Ma il premier ungherese è stato il politico più abile anche nell’utilizzare a suo favore le contraddizioni della crisi economica e della globalizzazione. Le democrazie occidentali arrancano sotto i colpi dell’austerity e il sistema liberale dei pesi e contrappesi sembra essere una zavorra che imbriglia le decisioni, più che una garanzia di governo, soprattutto in un momento di recessione. Le critiche di Orbán all’Unione Europea e al sistema liberal-democratico vanno inquadrate in un contesto di profonda incertezza, che prevede la logica dei risultati da ottenere in fretta, più che un’analisi ponderata sulle modalità dei processi decisionali da adottare per una policy convincente. Non a caso, Orbán ha più volte ribadito che “la maggiore preoccupazione degli ungheresi è quella di pagare le bollette”.

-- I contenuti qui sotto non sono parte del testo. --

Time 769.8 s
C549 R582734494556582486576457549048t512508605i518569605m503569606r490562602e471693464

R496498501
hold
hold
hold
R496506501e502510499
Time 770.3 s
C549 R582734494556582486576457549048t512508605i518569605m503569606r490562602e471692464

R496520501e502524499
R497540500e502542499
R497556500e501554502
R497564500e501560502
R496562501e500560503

Secondo alcuni analisti quello di Orbán è un regime politico nel quale convive un’accozzaglia di idee ma senza un vero involucro ideologico. Nazione, chiesa, famiglia, patria, sono elementi centrali di un acceso “nazionalismo di tipo sacrale”, per utilizzare le parole dello scrittore ungherese László Bitó, venato di accenti populisti. La comunità ungherese viene concepita come una somma di individui nella quale non c’è posto per i nemici della nazione e per “diversi”. Si spiegano così alcune leggi che, con la scusa garantire l’ordine pubblico, criminalizzano i senzatetto e gli zingari. Per la filosofa Agnes Heller, Orbán ricalca un modello di tipo bonapartistico, anche per la vocazione plebiscitaria con cui sembra concepire il meccanismo delle elezioni politiche, spesso considerate un referendum sulla sua persona.

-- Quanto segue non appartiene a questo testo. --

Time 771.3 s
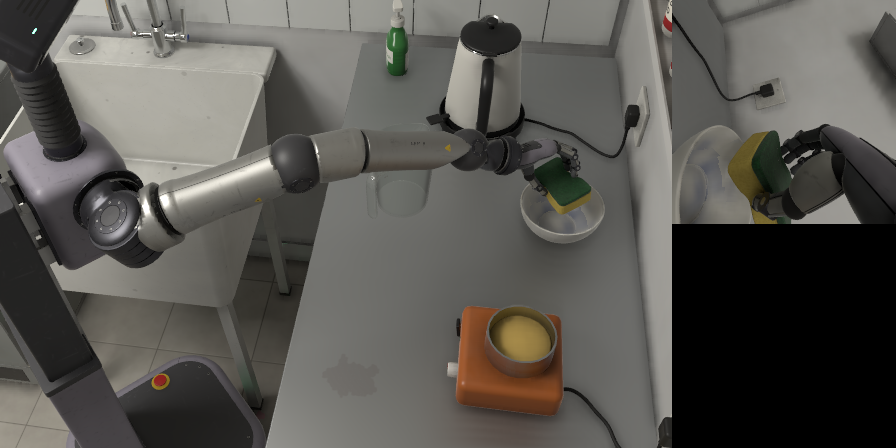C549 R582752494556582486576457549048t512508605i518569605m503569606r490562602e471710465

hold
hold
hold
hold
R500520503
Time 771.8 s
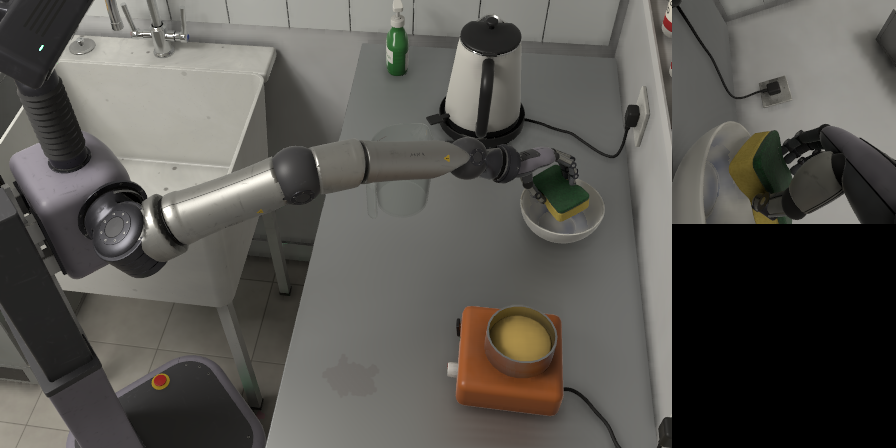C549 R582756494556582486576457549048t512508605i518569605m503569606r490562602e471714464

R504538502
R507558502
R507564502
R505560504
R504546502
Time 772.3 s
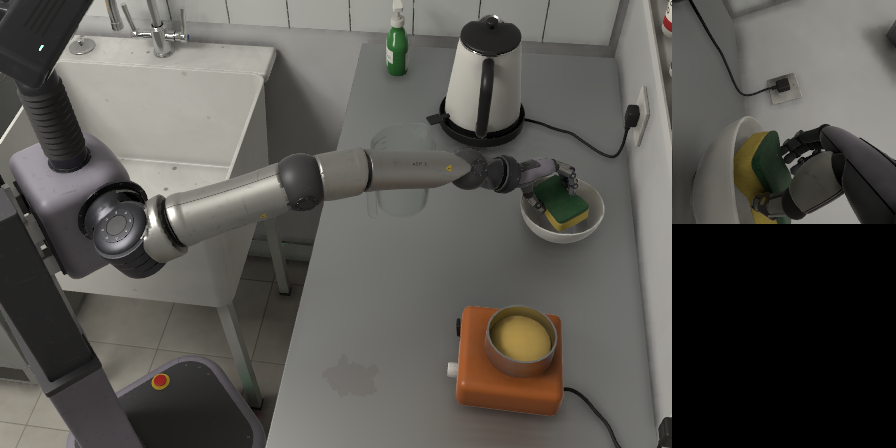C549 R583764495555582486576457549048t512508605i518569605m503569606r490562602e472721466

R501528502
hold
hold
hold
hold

Eppure, alle ultime elezioni suppletive dello scorso febbraio il partito di governo, Fidesz, ha avuto una battuta d’arresto, perdendo la maggioranza dei 2/3 in parlamento. Una sconfitta in parte inattesa, forse frutto di un calo di popolarità già fotografato da alcuni sondaggi, ma che potrebbe costituire una sfida interessante in vista delle nuove elezioni intermedie di aprile.

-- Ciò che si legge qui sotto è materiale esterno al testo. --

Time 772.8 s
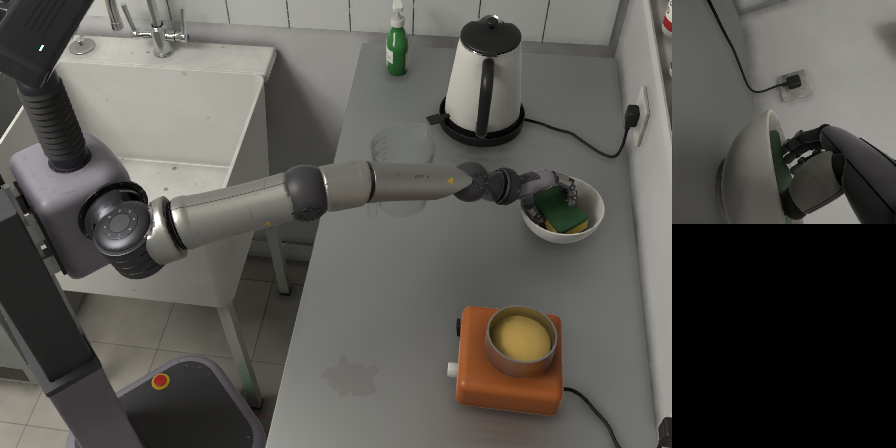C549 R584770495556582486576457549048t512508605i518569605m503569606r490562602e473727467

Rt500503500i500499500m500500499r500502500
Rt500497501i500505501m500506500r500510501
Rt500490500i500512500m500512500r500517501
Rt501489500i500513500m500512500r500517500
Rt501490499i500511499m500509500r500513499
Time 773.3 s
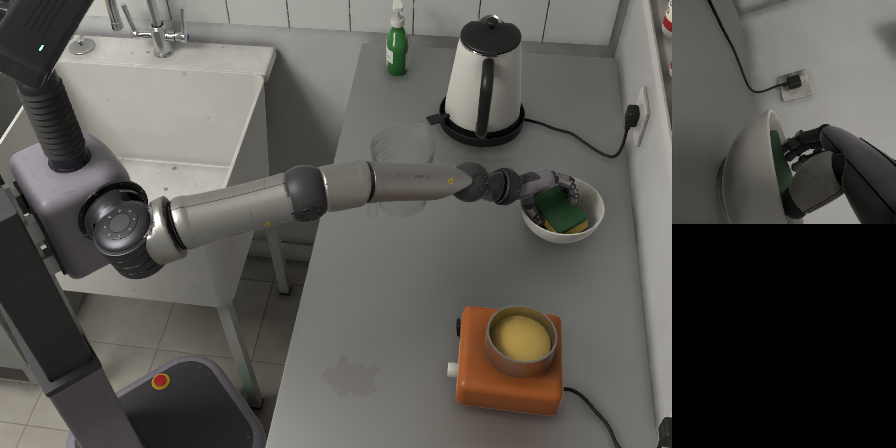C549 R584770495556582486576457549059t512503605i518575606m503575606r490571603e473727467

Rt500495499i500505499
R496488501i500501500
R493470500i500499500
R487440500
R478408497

Allo stesso tempo, la partita è ancora tutta da giocare anche in Europa. Le politiche economiche decise da Bruxelles hanno provocato molto risentimento, e non solo in Ungheria. La polemica anti-occidentalista di Orbán gioca molto sulle mancate soluzioni che l’Ue non è riuscita a dare, e che minacciano la stabilità politica di molti paesi europei, soprattutto in Europa dell’est, dove la transizione dal comunismo alla democrazia non è stata gestita ovunque in modo ottimale. Da più parti si teme che il regime ungherese possa fare proseliti in altri paesi, Slovacchia, Polonia e Croazia in primis. Le democrazie occidentali sono chiamate a decidere quale sia il sistema politico che dovrà prevalere al tempo della crisi. Una battaglia che si giocherà in nome dei principi democratici, ma anche della capacità di ottenere risultati.